Introduction Practical applications of self-tuners have been reported by number of investigators (Lee and Yu, 1997, Birchfield, 1996, Lee et. al., 1992, Csaki et. al., 1978, Kallstrom et. al., 1978, Keviczky et. al., 1978, Dumont and Belanger, 1978, Horn 1978, Dumont 1977, Kallstrom et. al., 1977, Borrison and Syding, 1976, Cegrell and Hedqvist, 1975, Jensen and Hansel 1974, Kallstrom 1974, Clarke et. al., 1973). Model Predictive Control, or MPC, is an advanced method of process control that has been in use in the process industries such as chemical plants and oil refineries since the 1980s. Model predictive controllers rely on dynamic models of the process, most often linear empirical models obtained by system identification. The applied models are determined to depict the behavior of complex dynamical systems. The models shall compensate for the impact of non-linearity of variables and the chasm caused by non-coherent process devolution. The models are used to predict the behavior of dependent variables (i.e. outputs) of the modeled dynamical system with respect to changes in the process independent variables (i.e. inputs). In chemical processes, independent variables are most often set points of regulatory controllers that govern valve movement (e.g. valve position with or without flow, temperature or pressure controller cascades), while dependent variables are most often constraints in the process (e.g. product purity, Euler-Lagrange equations) a cost-minimizing control

equipment safe operating limits). The model predictive controller uses the models and current plant measurements to calculate future moves in the independent variables that will result in operation that honors all independent and dependent variable constraints. The MPC then sends this set of independent variable moves to the corresponding regulatory controller set points to be implemented in the process. Linear MPC approaches are used in the majority of applications with the feedback mechanism of the MPC compensating for prediction errors due to structural mismatch between the model and the process. In model predictive controllers that consist only of linear models, the superposition principle of linear algebra enables the effect of changes in multiple independent variables to be added together to predict the response of the dependent variables. This simplifies the control problem to a series of direct matrix algebra calculations that are fast and robust. When linear models are not sufficiently accurate because of process nonlinearities, the process can be controlled with nonlinear MPC. Nonlinear MPC utilizes a nonlinear model directly in the control application. The nonlinear model may be in the form of an empirical data fit (e.g. artificial neural networks) or a high fidelity model based on fundamentals such as mass, species, and energy balances. The nonlinear model may be linearized to derive a Kalman (1958) filter or specify a model for linear MPC. The time derivatives may be set to zero (steady state) for applications of real-time optimization or data reconciliation. Alternatively, the nonlinear model may be used directly in nonlinear model predictive control and nonlinear estimation (e.g. moving horizon estimation). A reliable nonlinear model is a core component of simulation, estimation, and control applications.

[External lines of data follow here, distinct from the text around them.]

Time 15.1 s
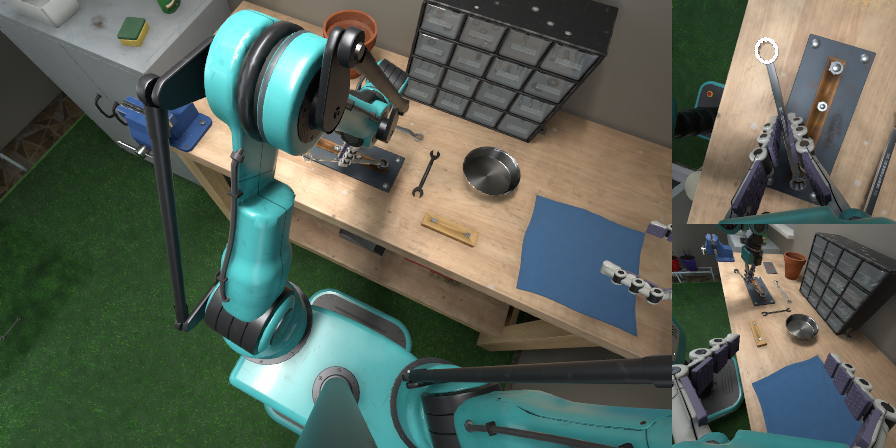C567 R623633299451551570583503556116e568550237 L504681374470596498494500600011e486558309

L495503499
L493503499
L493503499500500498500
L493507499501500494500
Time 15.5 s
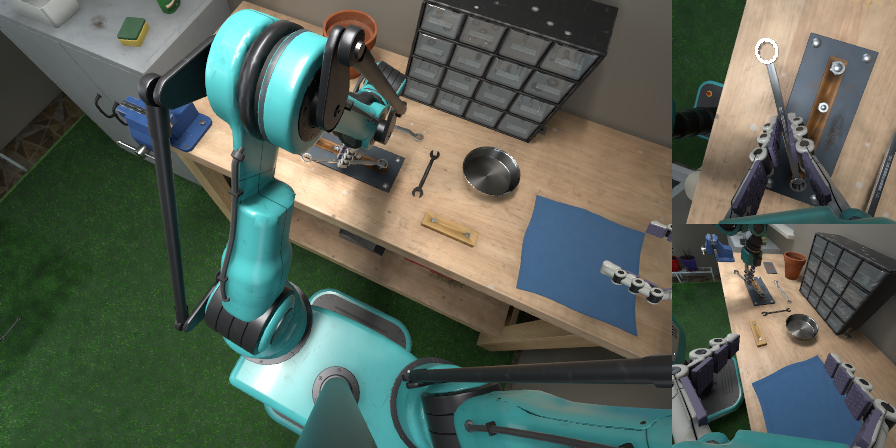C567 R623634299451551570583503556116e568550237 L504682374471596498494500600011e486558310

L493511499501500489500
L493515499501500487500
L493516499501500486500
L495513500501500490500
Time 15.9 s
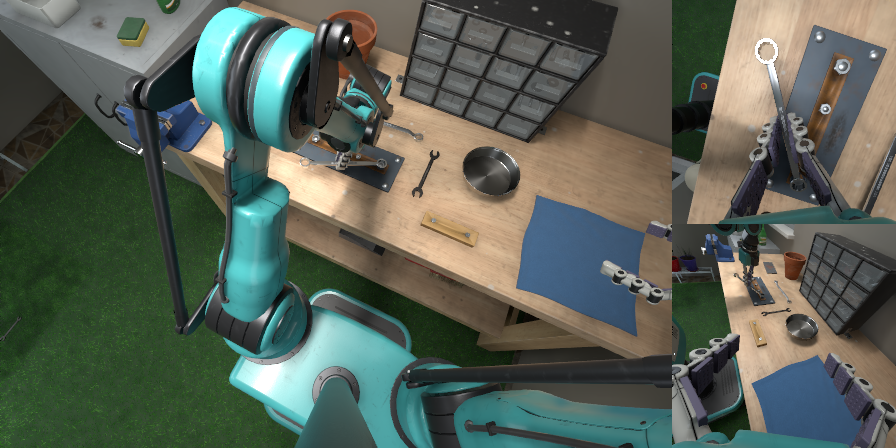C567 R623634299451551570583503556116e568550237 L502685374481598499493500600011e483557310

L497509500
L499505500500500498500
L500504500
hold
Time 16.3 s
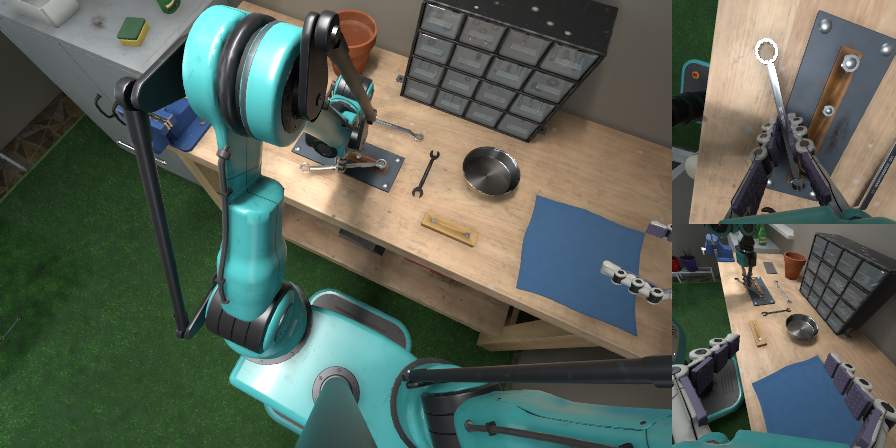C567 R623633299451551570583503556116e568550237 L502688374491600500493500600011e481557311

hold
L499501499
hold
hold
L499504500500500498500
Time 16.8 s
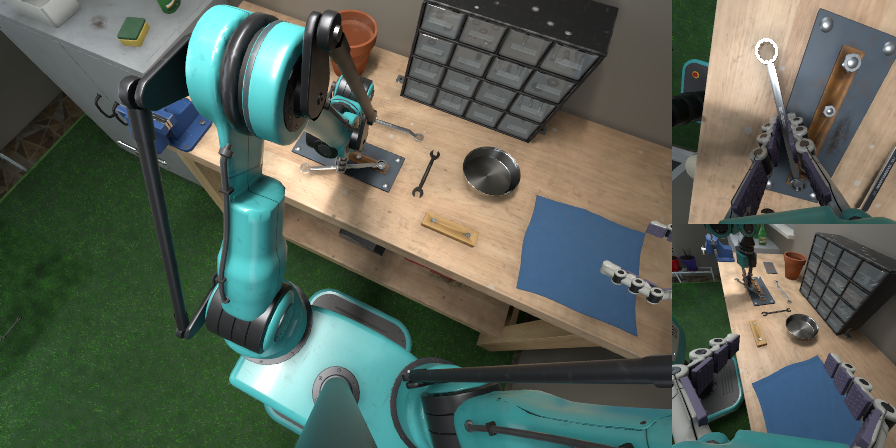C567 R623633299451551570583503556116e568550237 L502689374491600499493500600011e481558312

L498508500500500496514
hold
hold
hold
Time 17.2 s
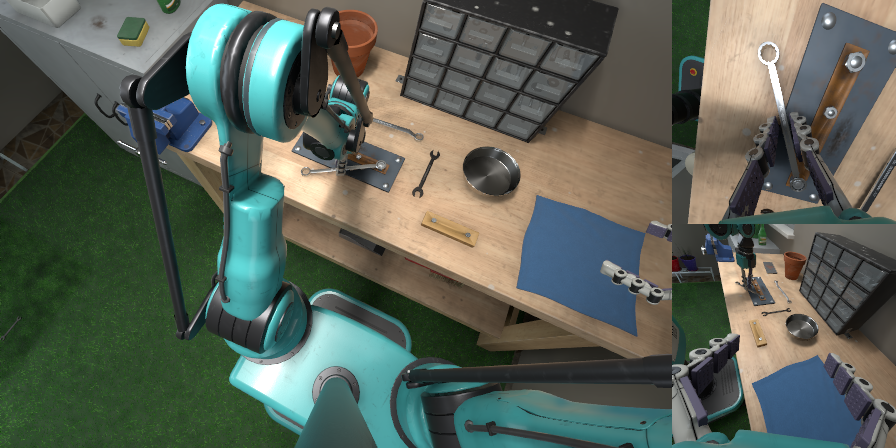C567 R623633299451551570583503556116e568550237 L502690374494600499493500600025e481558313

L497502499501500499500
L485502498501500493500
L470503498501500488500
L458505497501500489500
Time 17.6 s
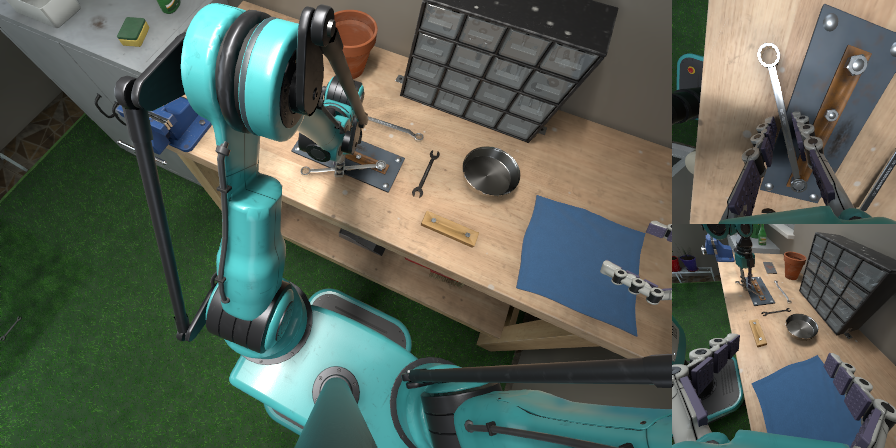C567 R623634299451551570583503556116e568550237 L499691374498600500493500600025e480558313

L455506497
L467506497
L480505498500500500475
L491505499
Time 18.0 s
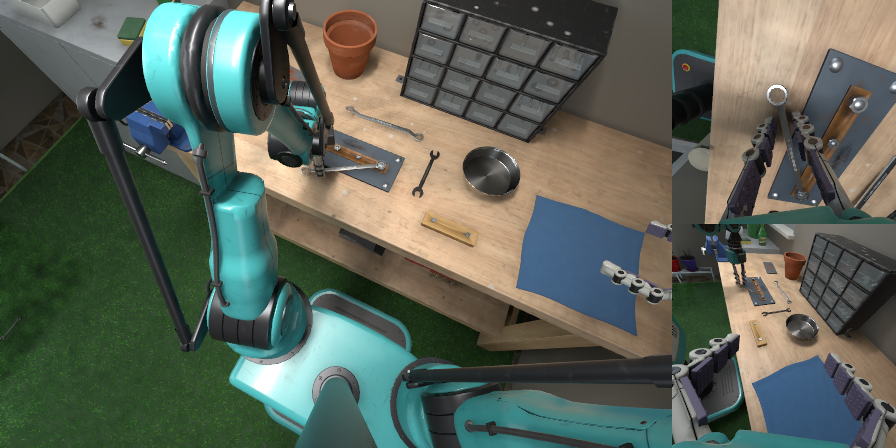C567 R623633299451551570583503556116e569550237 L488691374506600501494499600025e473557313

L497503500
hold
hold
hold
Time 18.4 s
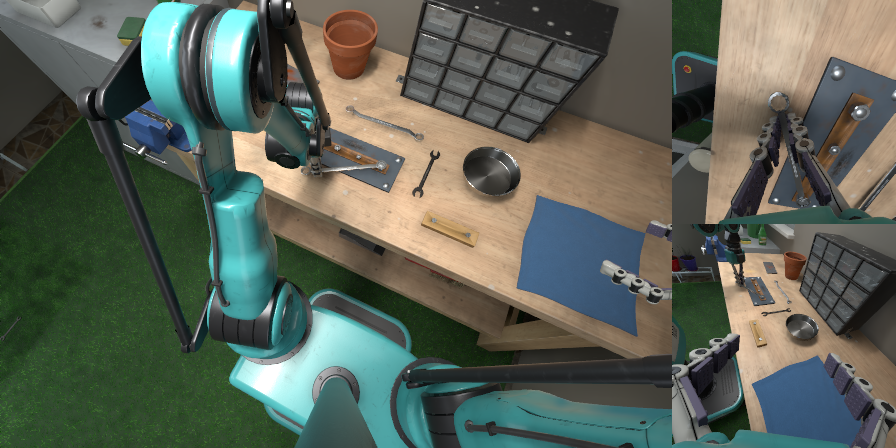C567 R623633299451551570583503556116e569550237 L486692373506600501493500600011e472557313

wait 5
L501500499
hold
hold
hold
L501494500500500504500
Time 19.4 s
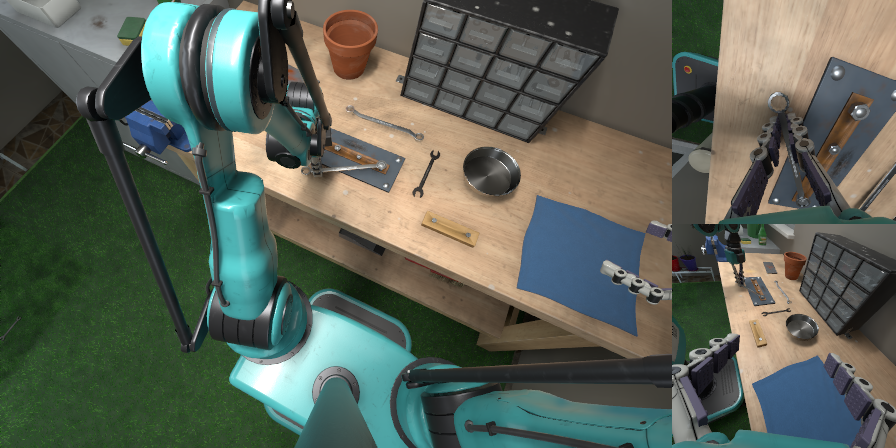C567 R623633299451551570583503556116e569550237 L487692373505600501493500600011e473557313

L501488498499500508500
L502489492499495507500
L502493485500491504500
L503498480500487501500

Theory behind MPC MPC is based on iterative, finite horizon optimization of a plant model. At time t the current plant state is sampled and a cost minimizing control strategy is computed (via a numerical minimization algorithm) for a relatively short time horizon in the future: [t,t + T]. Specifically, an online or on-the-fly calculation is used to explore state trajectories that emanate from the current state and find (via the solution of NMPC problem, before proceeding to the next one, which is suitably initialized.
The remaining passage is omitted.